Some analysts have talked of a “big bang” -- a possible realignment of Israeli politics in which Sharon would head a new centrist party, with a fragment of the Likud merging with Labor and the secular Shinui Party.
Political commentator Hanan Kristal told Israel Radio that a split in the Likud was almost inevitable.
Already, some leading party members are trying to prevent such a rift. A decisive moment will come Sept. 26, when the Likud’s 3,000-member central committee is scheduled to set a date for primary elections.
Netanyahu’s camp, seeking to capitalize on right-wing discontent, is expected to push for the earliest possible primary. Sharon probably will hold out for a later date, perhaps early next year, to gain time to win back disenchanted former supporters. He might appeal a decision to hold an earlier primary, run despite the timing or break off before the party vote.
In a television interview Monday, Sharon said he intended to lead the Likud in seeking reelection as prime minister.
“I am a man of the Likud. I was elected by the Likud and I will run for the Likud,” he told Israel’s Channel 10 television.
The contest between Sharon and Netanyahu has gotten off to a bitter start. During the television interview, Sharon criticized Netanyahu, who was prime minister from 1996 to 1999, saying he tended to panic under duress and lacked the fortitude to lead.
“To run this country, to deal with the most complex and difficult problems, you need judgment and nerves of steel,” Sharon said. “He has neither.”
Sharon said Netanyahu shirked his responsibilities when he quit a week before the withdrawal was to begin. Netanyahu grudgingly voted in favor of the pullout several times before he announced he was resigning Aug. 7.

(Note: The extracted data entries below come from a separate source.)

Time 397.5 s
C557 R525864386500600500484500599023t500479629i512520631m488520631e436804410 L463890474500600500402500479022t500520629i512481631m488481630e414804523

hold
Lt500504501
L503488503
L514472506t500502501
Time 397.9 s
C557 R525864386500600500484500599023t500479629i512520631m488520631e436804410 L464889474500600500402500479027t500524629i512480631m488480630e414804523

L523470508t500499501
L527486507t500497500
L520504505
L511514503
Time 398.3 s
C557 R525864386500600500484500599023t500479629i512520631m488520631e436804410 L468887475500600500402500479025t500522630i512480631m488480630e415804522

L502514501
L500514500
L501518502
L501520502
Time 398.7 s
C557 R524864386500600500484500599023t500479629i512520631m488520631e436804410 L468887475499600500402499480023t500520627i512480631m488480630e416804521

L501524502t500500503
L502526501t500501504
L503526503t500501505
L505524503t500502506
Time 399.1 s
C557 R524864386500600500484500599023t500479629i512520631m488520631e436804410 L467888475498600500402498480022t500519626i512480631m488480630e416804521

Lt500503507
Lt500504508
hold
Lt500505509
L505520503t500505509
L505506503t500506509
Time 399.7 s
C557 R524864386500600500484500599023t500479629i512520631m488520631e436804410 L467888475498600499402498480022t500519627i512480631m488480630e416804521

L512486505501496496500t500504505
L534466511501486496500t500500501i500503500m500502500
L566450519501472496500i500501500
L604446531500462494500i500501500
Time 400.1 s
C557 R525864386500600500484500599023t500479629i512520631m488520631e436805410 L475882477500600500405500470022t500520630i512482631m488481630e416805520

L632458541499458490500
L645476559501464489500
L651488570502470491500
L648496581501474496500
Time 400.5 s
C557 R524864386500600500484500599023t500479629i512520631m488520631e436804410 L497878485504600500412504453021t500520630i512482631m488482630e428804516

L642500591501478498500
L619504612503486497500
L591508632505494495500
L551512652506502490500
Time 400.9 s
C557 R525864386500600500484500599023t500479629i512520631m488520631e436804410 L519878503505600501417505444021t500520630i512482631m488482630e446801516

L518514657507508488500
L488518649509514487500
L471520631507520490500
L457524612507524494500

Vice Prime Minister Ehud Olmert, a Likud member and close Sharon ally, on Tuesday said Netanyahu was “not a worthy man, either morally or when it comes to his capacity to withstand the personality tests required from a prime minister.”
For his part, Netanyahu, a former military commando who is known by his nickname “Bibi,” accused Sharon of providing a “tailwind for terrorism.”
Israeli pundits predicted more of the same animosity.
“This will be one of the fiercest and dirtiest battles the country has ever known,” columnist Ben Caspit wrote Tuesday in the daily Maariv newspaper. “The current hatred between Ariel Sharon and Benjamin Netanyahu, the unrestrained emotions, the bad blood boiling between them, dwarf everything we knew before.”
Labor also will set a date for its party primaries soon, but it may choose to wait until it is clear what happens within the Likud. Labor joined Sharon’s coalition last December to keep the government afloat long enough to carry out the withdrawal, which the party supported.